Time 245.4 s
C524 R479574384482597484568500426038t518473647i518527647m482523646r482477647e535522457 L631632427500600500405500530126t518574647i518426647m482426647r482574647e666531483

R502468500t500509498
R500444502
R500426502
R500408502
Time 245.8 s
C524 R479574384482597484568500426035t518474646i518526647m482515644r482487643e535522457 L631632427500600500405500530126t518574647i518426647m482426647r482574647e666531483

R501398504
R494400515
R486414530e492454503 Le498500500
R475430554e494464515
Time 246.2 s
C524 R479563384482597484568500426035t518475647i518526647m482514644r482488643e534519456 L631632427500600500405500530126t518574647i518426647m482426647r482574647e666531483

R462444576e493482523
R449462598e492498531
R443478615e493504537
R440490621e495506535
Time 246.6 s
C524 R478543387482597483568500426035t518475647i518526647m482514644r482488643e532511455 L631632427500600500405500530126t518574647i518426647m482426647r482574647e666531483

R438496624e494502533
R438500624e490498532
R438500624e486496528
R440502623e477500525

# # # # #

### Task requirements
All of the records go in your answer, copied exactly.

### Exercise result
Time 245.4 s
C524 R479574384482597484568500426038t518473647i518527647m482523646r482477647e535522457 L631632427500600500405500530126t518574647i518426647m482426647r482574647e666531483

R502468500t500509498
R500444502
R500426502
R500408502
Time 245.8 s
C524 R479574384482597484568500426035t518474646i518526647m482515644r482487643e535522457 L631632427500600500405500530126t518574647i518426647m482426647r482574647e666531483

R501398504
R494400515
R486414530e492454503 Le498500500
R475430554e494464515
Time 246.2 s
C524 R479563384482597484568500426035t518475647i518526647m482514644r482488643e534519456 L631632427500600500405500530126t518574647i518426647m482426647r482574647e666531483

R462444576e493482523
R449462598e492498531
R443478615e493504537
R440490621e495506535
Time 246.6 s
C524 R478543387482597483568500426035t518475647i518526647m482514644r482488643e532511455 L631632427500600500405500530126t518574647i518426647m482426647r482574647e666531483

R438496624e494502533
R438500624e490498532
R438500624e486496528
R440502623e477500525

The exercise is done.